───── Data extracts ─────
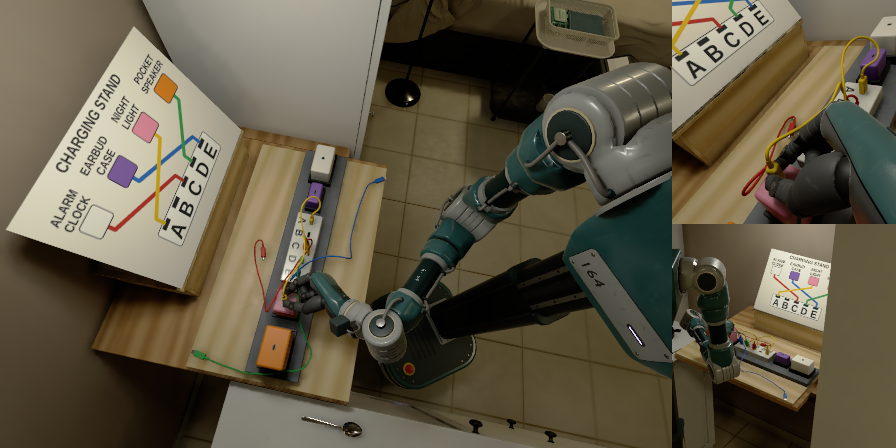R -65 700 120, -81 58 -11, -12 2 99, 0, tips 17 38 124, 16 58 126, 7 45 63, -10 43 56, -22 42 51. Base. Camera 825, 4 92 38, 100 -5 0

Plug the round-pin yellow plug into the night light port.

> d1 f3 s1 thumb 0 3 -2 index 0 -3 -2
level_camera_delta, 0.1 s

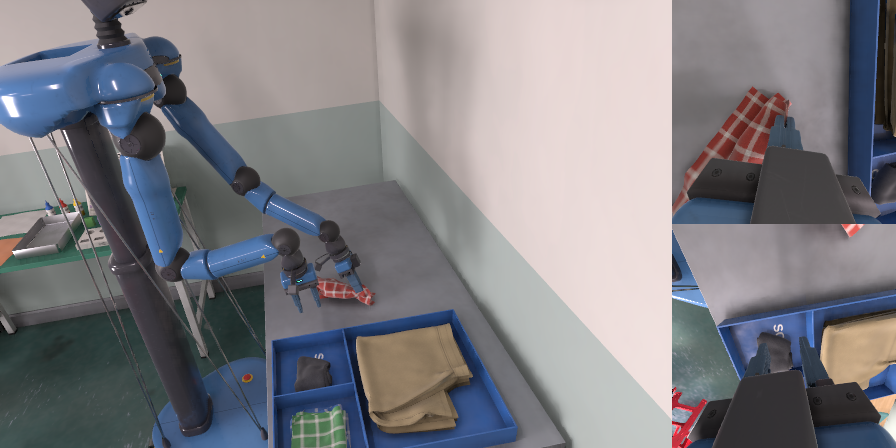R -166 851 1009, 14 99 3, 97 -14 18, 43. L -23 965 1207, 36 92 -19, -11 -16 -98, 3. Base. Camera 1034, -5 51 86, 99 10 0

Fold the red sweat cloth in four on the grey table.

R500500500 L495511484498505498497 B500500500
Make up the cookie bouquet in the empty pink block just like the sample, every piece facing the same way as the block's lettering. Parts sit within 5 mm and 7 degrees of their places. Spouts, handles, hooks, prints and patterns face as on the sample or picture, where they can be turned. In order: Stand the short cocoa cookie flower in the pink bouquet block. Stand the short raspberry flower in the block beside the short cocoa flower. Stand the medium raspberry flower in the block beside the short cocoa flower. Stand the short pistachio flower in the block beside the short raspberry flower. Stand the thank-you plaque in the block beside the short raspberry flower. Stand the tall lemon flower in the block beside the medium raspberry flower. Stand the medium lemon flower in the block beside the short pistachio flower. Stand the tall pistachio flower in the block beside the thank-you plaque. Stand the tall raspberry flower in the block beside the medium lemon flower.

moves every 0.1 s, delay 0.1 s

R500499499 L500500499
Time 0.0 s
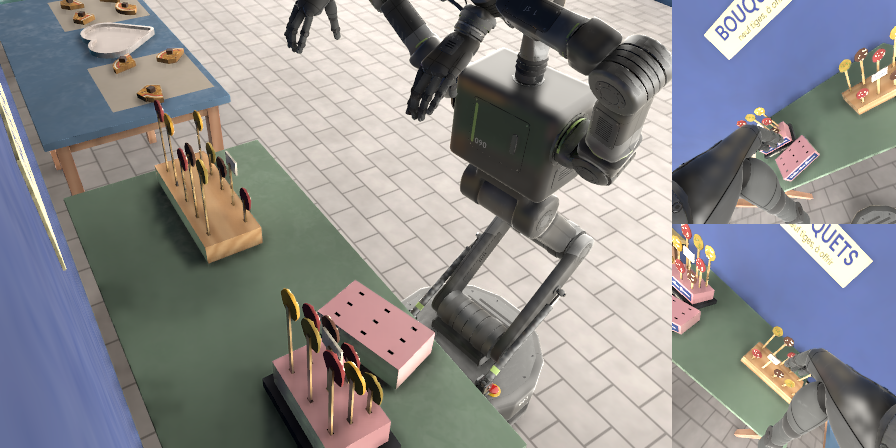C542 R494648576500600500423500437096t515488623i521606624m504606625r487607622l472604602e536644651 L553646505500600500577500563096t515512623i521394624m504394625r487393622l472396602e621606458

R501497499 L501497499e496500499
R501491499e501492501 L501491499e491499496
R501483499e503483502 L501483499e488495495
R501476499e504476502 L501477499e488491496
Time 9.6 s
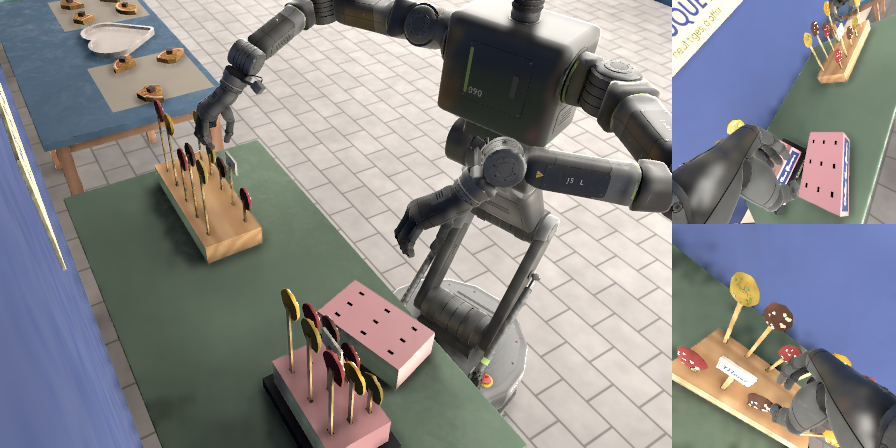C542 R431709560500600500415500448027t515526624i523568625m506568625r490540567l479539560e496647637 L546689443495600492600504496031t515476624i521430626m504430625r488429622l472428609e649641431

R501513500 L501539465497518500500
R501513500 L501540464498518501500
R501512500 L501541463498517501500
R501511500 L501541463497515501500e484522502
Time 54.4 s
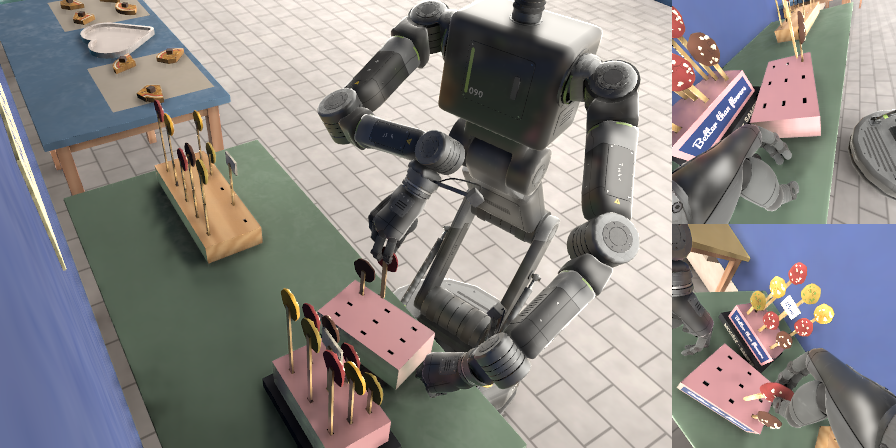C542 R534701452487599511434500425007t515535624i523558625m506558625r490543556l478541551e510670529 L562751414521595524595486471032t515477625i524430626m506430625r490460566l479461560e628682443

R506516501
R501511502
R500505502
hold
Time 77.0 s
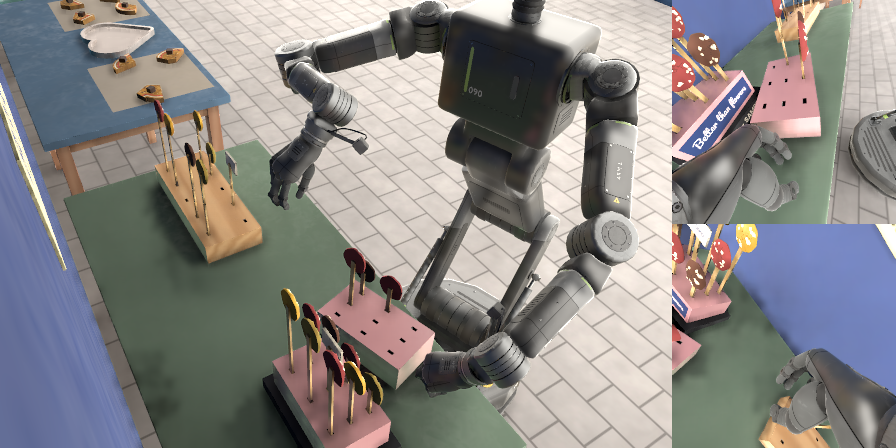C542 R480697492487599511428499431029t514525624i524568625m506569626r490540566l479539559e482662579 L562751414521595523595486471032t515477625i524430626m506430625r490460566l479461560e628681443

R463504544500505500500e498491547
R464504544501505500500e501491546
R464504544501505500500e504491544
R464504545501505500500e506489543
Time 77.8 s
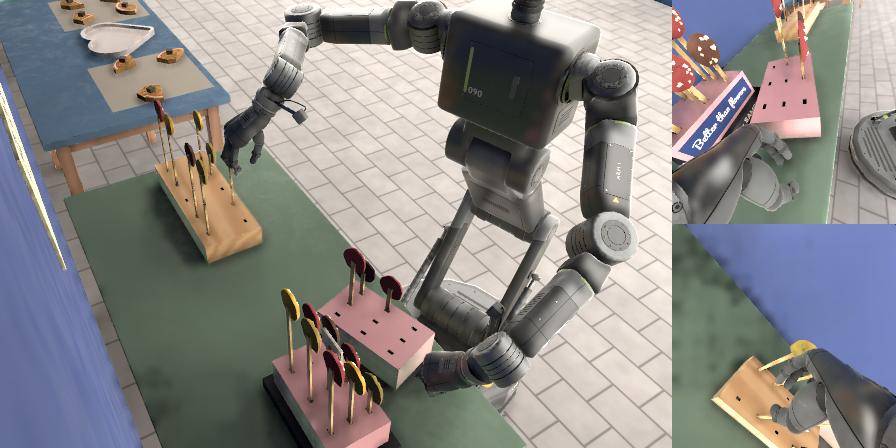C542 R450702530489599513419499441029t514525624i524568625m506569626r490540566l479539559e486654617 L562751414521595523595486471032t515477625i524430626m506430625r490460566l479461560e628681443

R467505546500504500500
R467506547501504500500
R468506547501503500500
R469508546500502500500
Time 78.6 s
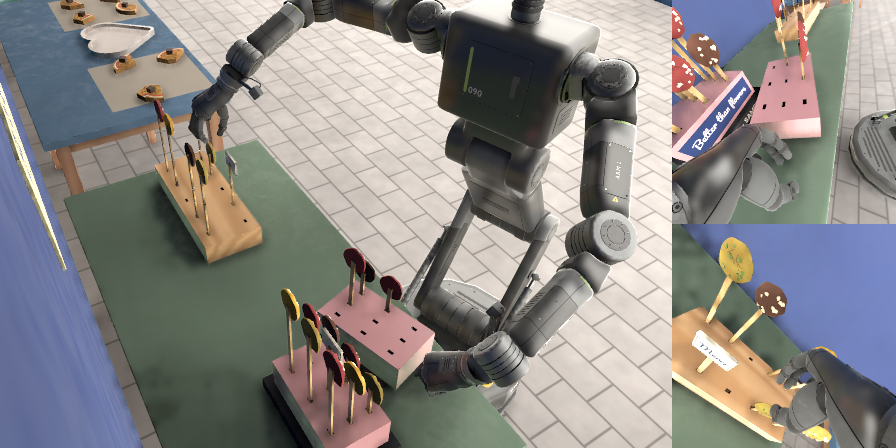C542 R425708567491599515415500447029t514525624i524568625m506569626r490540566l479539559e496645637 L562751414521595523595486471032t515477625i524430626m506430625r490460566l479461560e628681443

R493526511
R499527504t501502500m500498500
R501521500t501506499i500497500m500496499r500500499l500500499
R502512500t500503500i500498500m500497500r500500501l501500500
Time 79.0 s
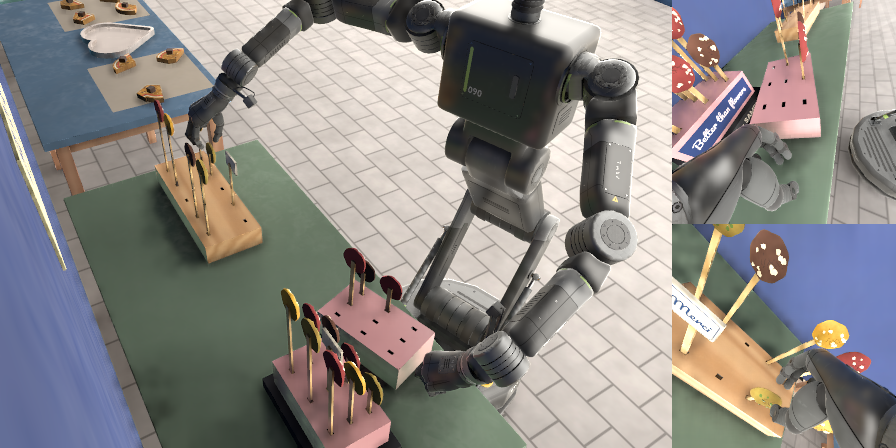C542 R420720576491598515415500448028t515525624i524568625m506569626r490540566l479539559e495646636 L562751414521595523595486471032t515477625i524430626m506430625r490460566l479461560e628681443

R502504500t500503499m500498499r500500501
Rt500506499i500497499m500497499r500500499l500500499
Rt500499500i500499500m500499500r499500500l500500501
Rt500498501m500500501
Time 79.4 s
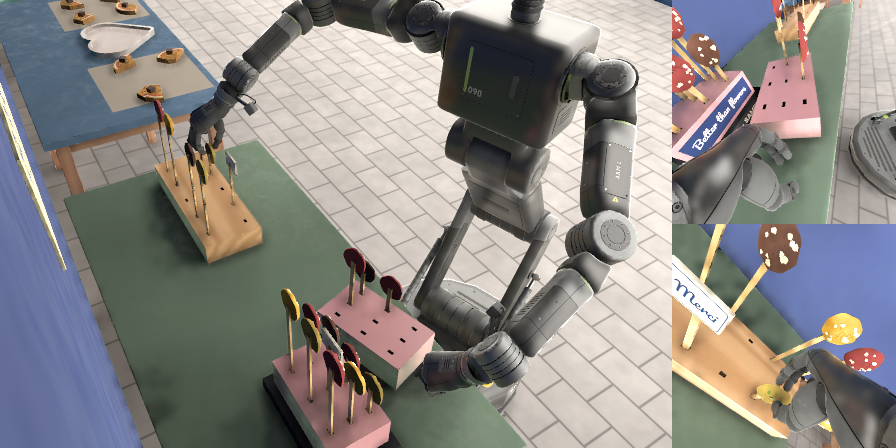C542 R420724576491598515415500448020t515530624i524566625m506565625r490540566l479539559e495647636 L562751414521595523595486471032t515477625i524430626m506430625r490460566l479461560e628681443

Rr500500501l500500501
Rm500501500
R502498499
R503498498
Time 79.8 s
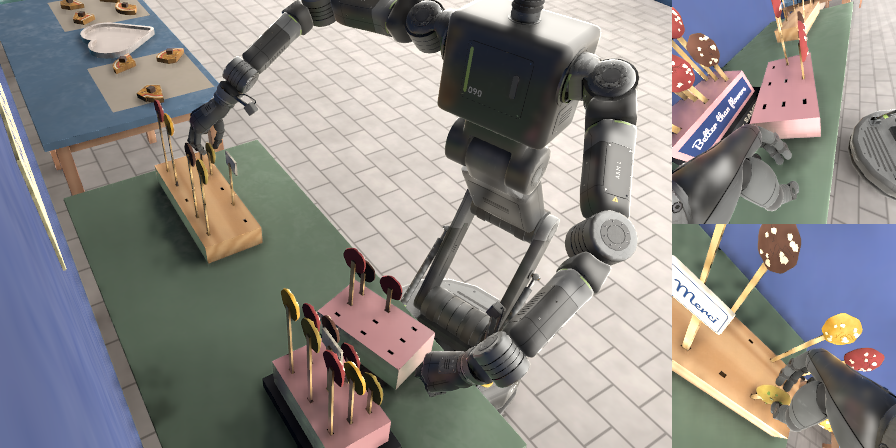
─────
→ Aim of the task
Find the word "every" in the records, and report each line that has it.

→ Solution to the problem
Make up the cookie bouquet in the empty pink block just like the sample, every piece facing the same way as the block's lettering. Parts sit within 5 mm and 7 degrees of their places. Spouts, handles, hooks, prints and patterns face as on the sample or picture, where they can be turned. In order: Stand the short cocoa cookie flower in the pink bouquet block. Stand the short raspberry flower in the block beside the short cocoa flower. Stand the medium raspberry flower in the block beside the short cocoa flower. Stand the short pistachio flower in the block beside the short raspberry flower. Stand the thank-you plaque in the block beside the short raspberry flower. Stand the tall lemon flower in the block beside the medium raspberry flower. Stand the medium lemon flower in the block beside the short pistachio flower. Stand the tall pistachio flower in the block beside the thank-you plaque. Stand the tall raspberry flower in the block beside the medium lemon flower.
moves every 0.1 s, delay 0.1 s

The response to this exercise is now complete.